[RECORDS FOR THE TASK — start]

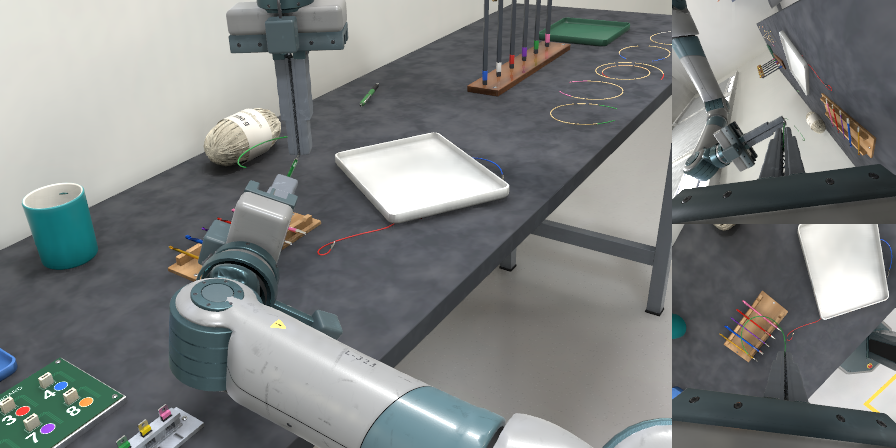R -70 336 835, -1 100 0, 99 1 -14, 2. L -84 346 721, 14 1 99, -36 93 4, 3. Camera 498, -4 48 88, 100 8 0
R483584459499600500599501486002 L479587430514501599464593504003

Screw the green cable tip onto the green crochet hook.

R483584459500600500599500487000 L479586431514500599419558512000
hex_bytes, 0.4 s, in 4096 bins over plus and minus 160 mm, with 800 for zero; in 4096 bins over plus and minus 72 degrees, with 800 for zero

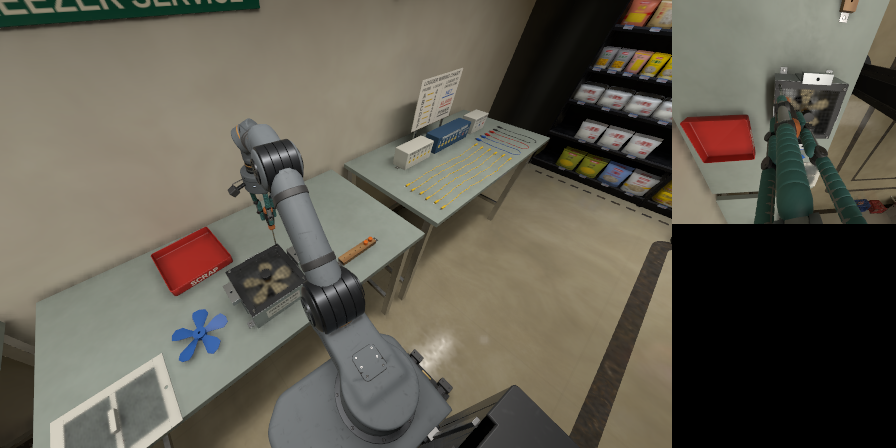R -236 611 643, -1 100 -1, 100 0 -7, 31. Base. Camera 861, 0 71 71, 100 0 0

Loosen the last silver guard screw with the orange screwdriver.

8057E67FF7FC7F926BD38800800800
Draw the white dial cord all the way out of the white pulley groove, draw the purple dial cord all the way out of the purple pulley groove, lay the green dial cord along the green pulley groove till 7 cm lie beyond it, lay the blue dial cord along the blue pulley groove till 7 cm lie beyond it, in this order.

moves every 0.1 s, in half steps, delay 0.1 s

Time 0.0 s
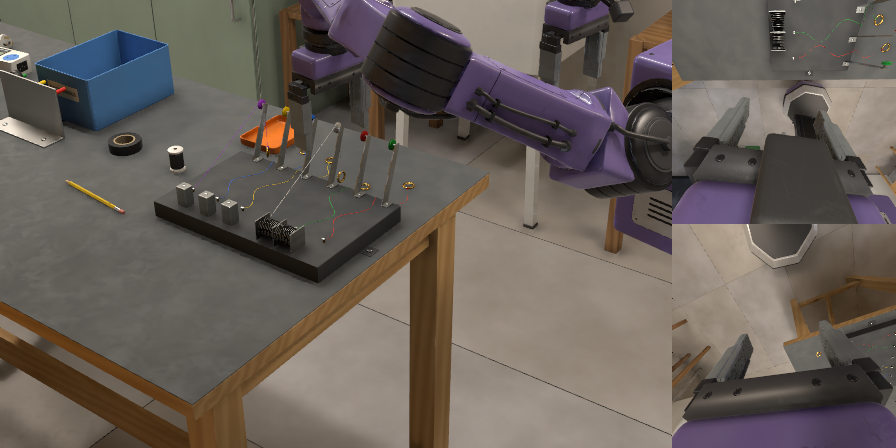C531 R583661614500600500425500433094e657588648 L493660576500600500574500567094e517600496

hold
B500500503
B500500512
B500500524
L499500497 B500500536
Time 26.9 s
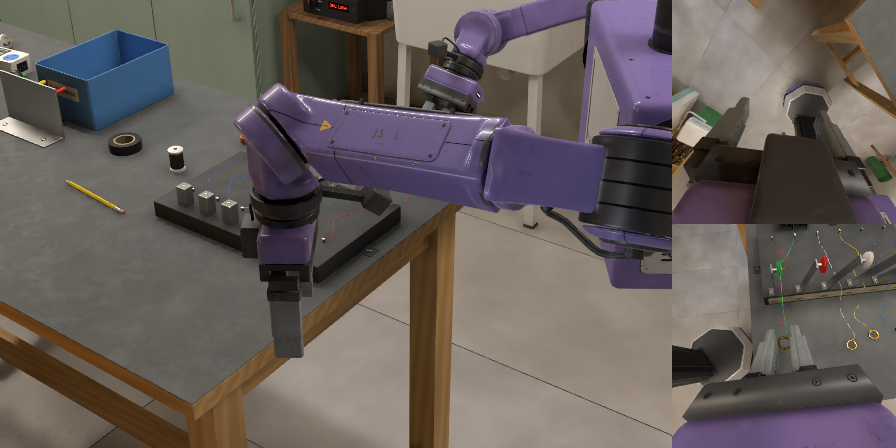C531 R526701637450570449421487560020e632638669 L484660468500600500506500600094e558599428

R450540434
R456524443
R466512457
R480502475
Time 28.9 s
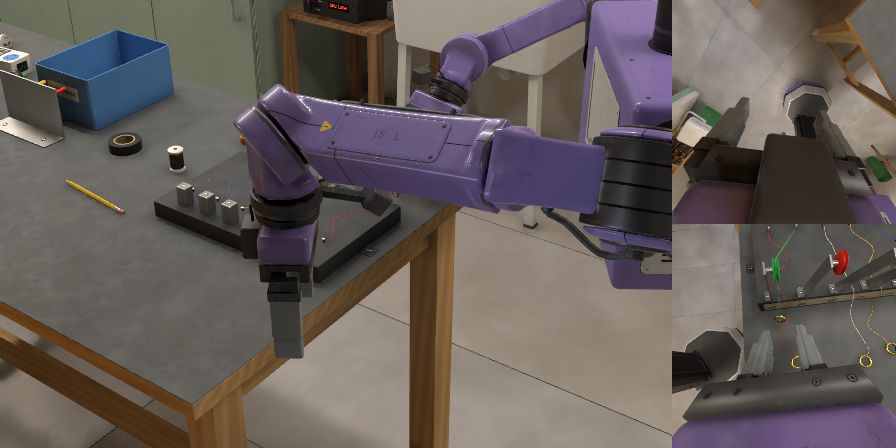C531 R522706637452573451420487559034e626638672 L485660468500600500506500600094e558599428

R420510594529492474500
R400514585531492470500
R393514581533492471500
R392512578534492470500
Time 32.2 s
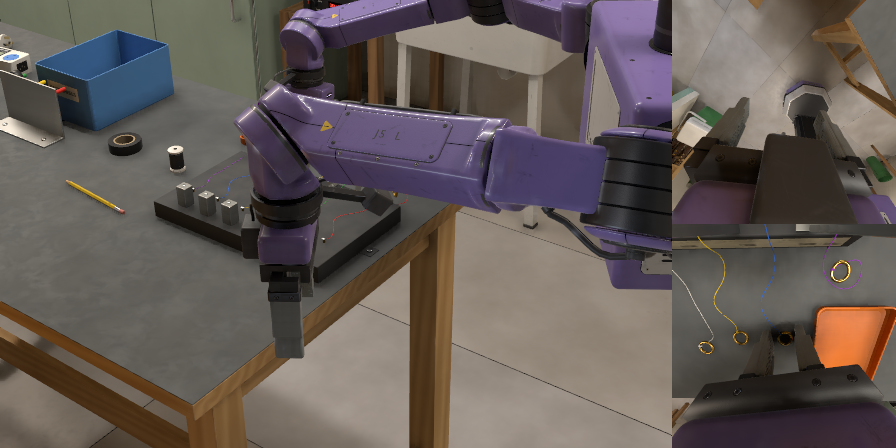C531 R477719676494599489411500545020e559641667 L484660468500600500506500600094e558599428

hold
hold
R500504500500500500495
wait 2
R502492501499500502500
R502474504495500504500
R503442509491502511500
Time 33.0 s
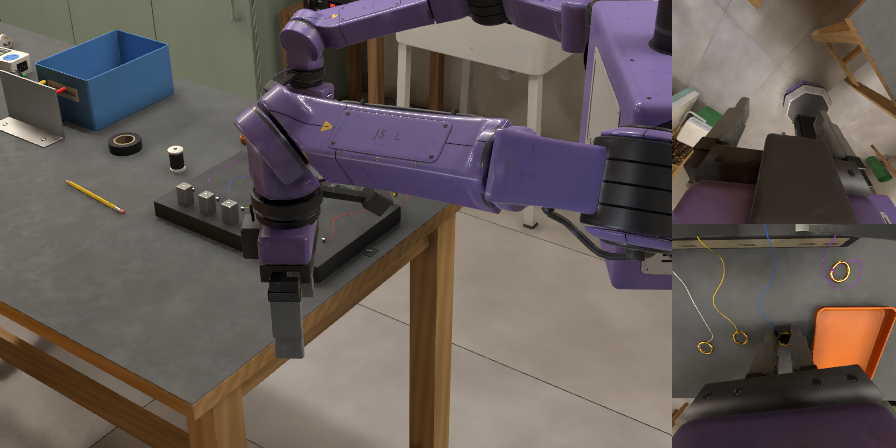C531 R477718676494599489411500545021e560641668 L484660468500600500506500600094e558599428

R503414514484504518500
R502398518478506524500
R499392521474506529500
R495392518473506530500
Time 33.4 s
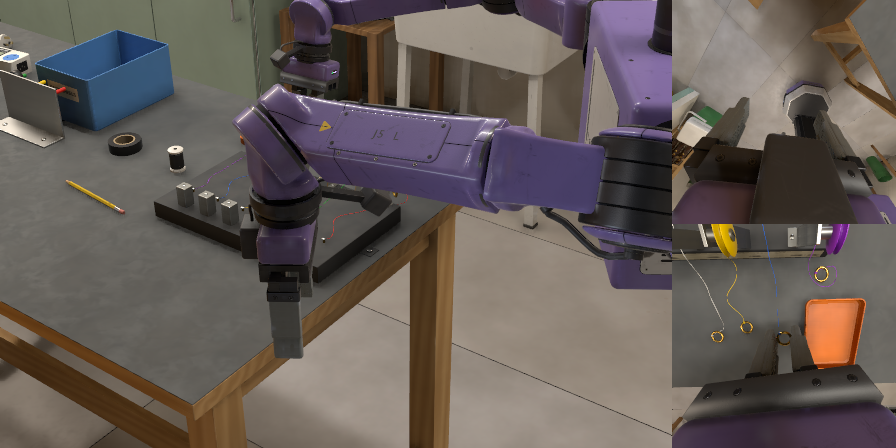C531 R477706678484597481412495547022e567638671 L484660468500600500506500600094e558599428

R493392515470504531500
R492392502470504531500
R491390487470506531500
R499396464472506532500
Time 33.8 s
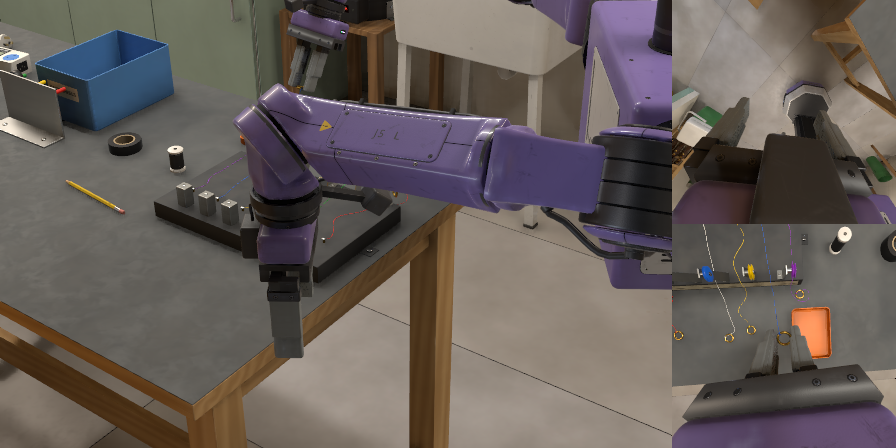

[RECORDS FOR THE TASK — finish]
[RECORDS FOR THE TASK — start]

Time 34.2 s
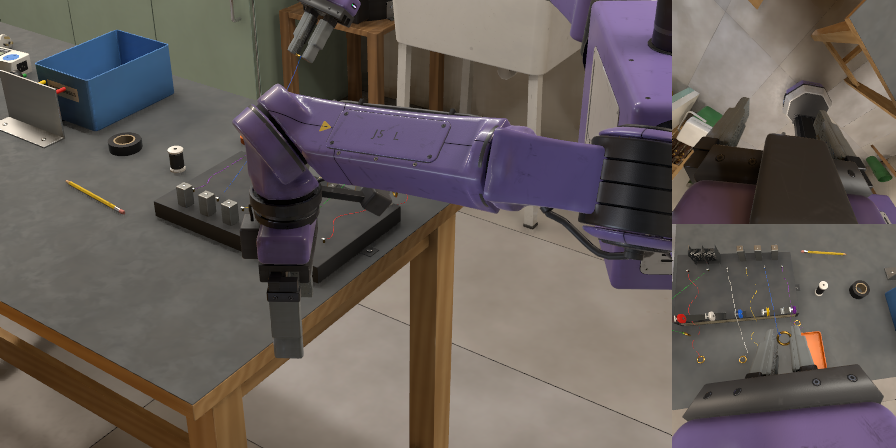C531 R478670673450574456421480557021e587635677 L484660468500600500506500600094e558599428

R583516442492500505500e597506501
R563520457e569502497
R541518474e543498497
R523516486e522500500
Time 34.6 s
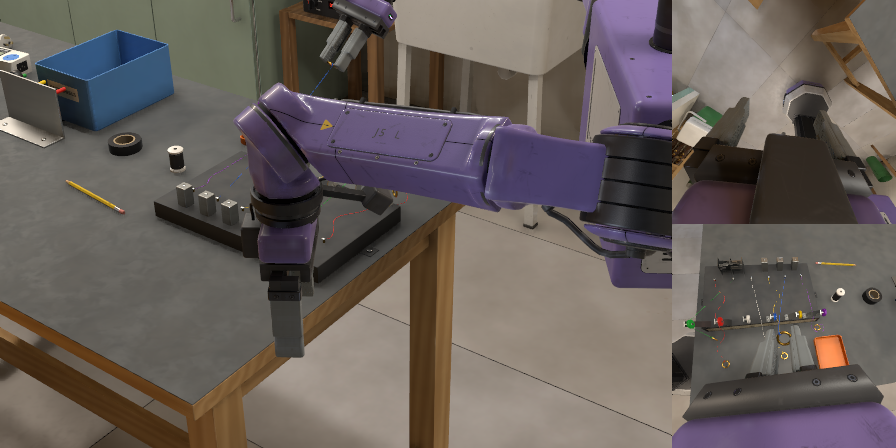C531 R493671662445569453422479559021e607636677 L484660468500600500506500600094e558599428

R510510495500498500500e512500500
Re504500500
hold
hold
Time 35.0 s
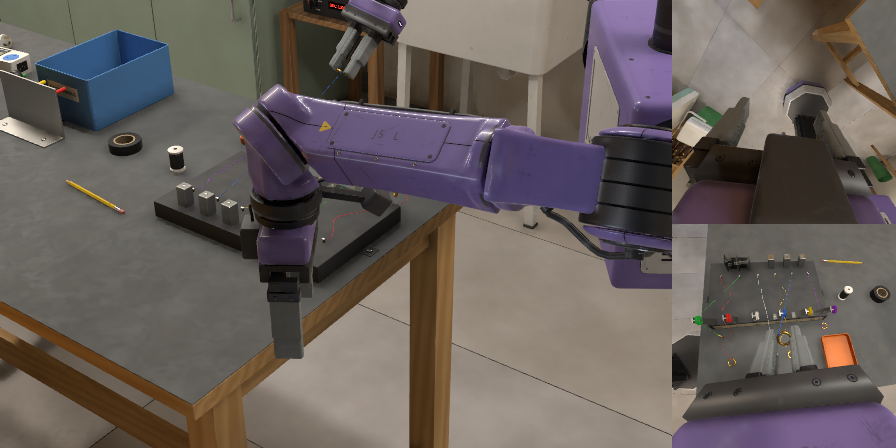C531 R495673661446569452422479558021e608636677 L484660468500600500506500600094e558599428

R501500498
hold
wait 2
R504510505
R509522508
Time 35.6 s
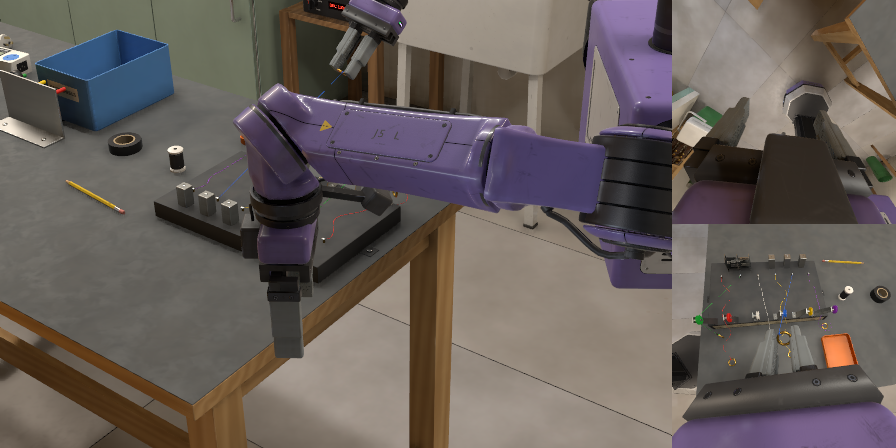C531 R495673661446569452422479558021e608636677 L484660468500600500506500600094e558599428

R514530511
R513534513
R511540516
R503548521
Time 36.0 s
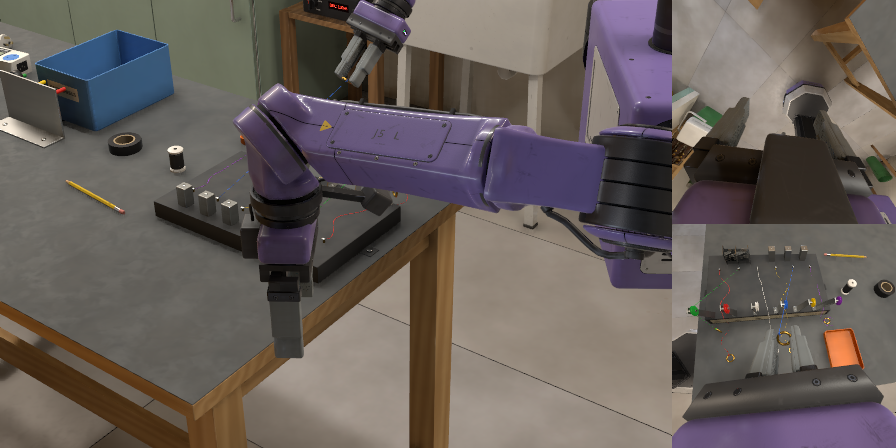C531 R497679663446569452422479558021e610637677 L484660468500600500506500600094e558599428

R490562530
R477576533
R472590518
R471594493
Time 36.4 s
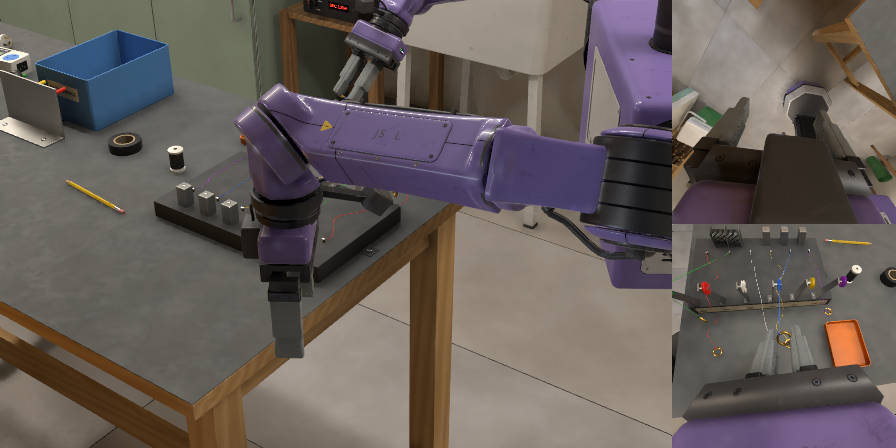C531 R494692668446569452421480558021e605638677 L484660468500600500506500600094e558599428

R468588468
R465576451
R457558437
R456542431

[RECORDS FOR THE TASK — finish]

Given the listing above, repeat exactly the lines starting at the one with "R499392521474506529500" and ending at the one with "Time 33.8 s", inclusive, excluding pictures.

R499392521474506529500
R495392518473506530500
Time 33.4 s
C531 R477706678484597481412495547022e567638671 L484660468500600500506500600094e558599428

R493392515470504531500
R492392502470504531500
R491390487470506531500
R499396464472506532500
Time 33.8 s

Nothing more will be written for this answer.